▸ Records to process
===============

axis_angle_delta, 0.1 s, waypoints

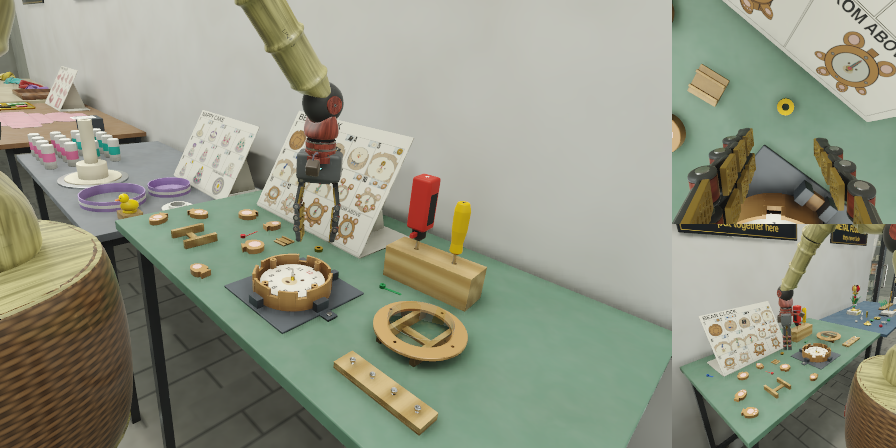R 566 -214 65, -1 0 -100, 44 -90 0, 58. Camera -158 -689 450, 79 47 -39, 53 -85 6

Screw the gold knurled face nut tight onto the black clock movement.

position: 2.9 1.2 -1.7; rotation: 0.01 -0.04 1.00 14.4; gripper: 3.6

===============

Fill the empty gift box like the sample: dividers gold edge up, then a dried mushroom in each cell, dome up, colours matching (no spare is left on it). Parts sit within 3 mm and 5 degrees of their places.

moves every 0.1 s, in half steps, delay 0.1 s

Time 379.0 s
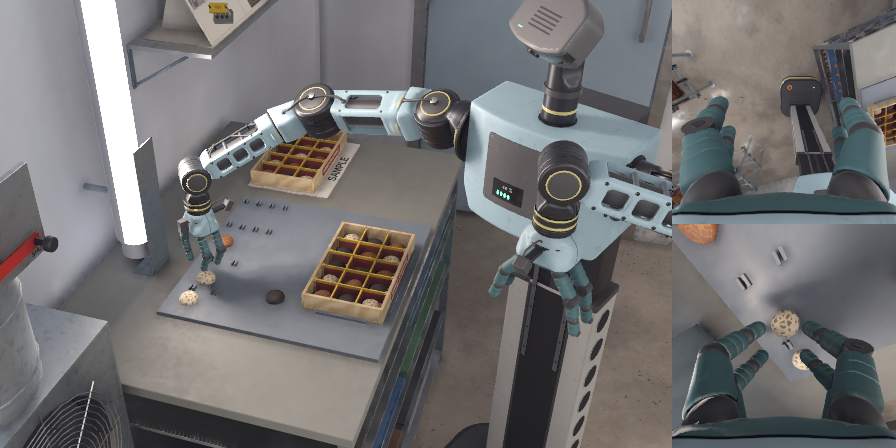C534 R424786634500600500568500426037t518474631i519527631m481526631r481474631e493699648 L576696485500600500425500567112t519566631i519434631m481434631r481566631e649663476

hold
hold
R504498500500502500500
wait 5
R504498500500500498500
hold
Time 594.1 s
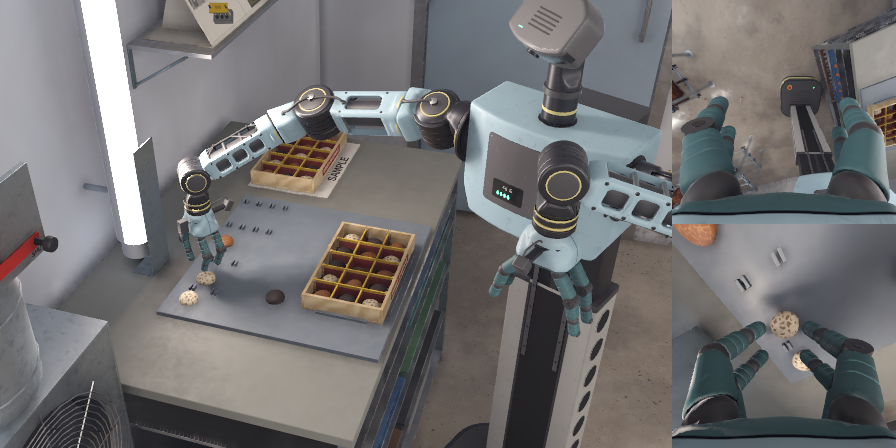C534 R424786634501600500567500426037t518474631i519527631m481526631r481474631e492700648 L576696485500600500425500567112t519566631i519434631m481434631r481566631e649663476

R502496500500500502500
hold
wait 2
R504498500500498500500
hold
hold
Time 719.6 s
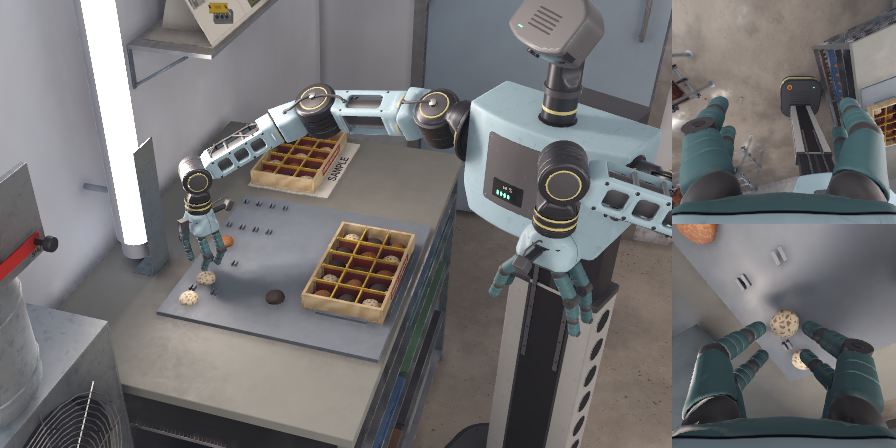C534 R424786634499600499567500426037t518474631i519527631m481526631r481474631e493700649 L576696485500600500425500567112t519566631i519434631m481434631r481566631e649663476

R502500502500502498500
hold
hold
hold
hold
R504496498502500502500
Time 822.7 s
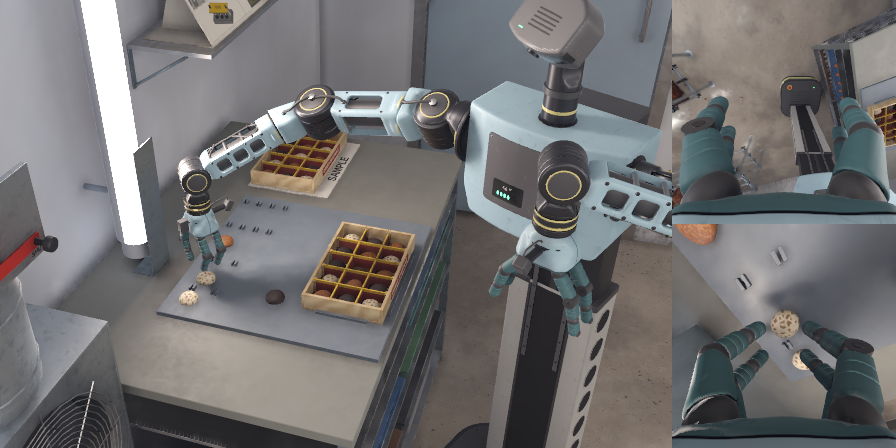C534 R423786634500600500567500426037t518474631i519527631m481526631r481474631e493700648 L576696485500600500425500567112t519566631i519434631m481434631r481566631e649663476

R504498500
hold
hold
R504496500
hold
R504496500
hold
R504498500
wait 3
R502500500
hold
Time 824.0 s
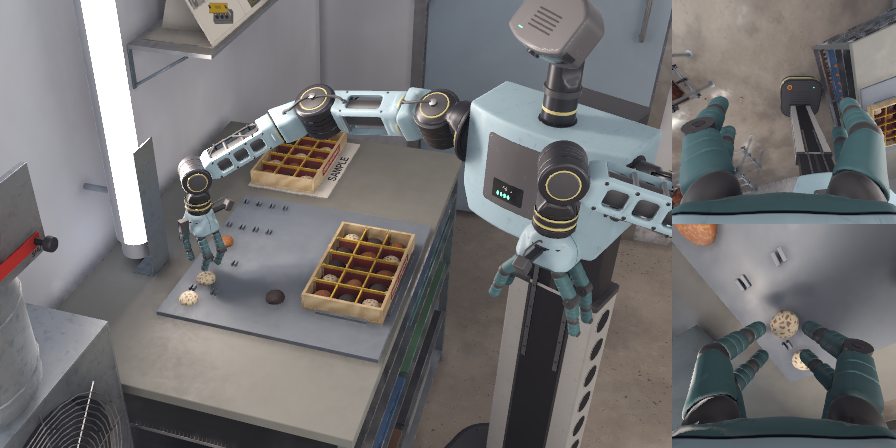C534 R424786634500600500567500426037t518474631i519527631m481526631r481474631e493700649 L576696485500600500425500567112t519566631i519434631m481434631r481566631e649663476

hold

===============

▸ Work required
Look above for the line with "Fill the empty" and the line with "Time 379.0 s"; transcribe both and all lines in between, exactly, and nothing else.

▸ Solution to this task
Fill the empty gift box like the sample: dividers gold edge up, then a dried mushroom in each cell, dome up, colours matching (no spare is left on it). Parts sit within 3 mm and 5 degrees of their places.

moves every 0.1 s, in half steps, delay 0.1 s

Time 379.0 s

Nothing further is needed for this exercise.